智能合约是区块链生态系统的组成部分，但它们仍然极易受到安全漏洞的影响，可能导致严重的财务和运营后果。为了解决这个问题，已经开发了一系列漏洞检测技术，包括基于规则的工具，神经网络模型，预训练语言模型（plm），以及最近的大型语言模型（llm）。然而，这些现有的方法面临着三个主要的局限性：(1)基于规则的工具，如Slither和Oyente，严重依赖于手工制作的启发式，需要人工干预和高执行时间。(2)基于llm的方法在资源受限的环境中计算成本高，难以进行微调，特别是在访问高性能计算受限的学术或研究环境中。(3)大多数现有方法侧重于二元和多类分类，假设每个合约只包含一个漏洞，而在实践中，智能合约通常表现出多个共存的漏洞，需要多标签检测方法。在本研究中，我们进行了一个全面的基准测试，系统地评估了传统深度学习模型（如LSTM、BiLSTM）与最先进的plm（如CodeBERT、GraphCodeBERT）在多标签漏洞检测中的有效性。我们的数据集包括近18,000个真实世界的智能合约，其中标注了七种不同的漏洞类型。我们不仅评估检测精度，还评估计算效率，包括训练时间、推理速度和资源消耗。我们的研究结果揭示了一个关键的权衡：虽然像GraphCodeBERT这样的代码专用plm达到了96%的高f1分数，但一个经过良好调整的带有注意力机制的BiLSTM在训练时间显著减少的情况下超过了它（98%的f1分数）。通过提供一个清晰的、基于证据的框架，本研究为工程师选择最合适的模型提供了实用的建议，从而平衡了现实世界安全工具中最先进的性能和固有的资源约束。
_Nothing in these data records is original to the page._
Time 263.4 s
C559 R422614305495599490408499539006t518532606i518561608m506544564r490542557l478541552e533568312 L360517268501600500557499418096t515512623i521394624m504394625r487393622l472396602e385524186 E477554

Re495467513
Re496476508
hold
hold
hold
本文章由计算机程序翻译，如有差异，请以英文原文为准。

求助全文

约1分钟内获得全文求助全文

来源期刊

Journal of Systems and Software 工程技术-计算机：理论方法

CiteScore

8.60

自引率

5.70%

发文量

193

审稿时长

16 weeks

期刊介绍： The Journal of Systems and Software publishes papers covering all aspects of software engineering and related hardware-software-systems issues. All articles should include a validation of the idea presented, e.g. through case studies, experiments, or systematic comparisons with other approaches already in practice. Topics of interest include, but are not limited to: •Methods and tools for, and empirical studies on, software requirements, design, architecture, verification and validation, maintenance and evolution •Agile, model-driven, service-oriented, open source and global software development •Approaches for mobile, multiprocessing, real-time, distributed, cloud-based, dependable and virtualized systems •Human factors and management concerns of software development •Data management and big data issues of software systems •Metrics and evaluation, data mining of software development resources •Business and economic aspects of software development processes The journal welcomes state-of-the-art surveys and reports of practical experience for all of these topics.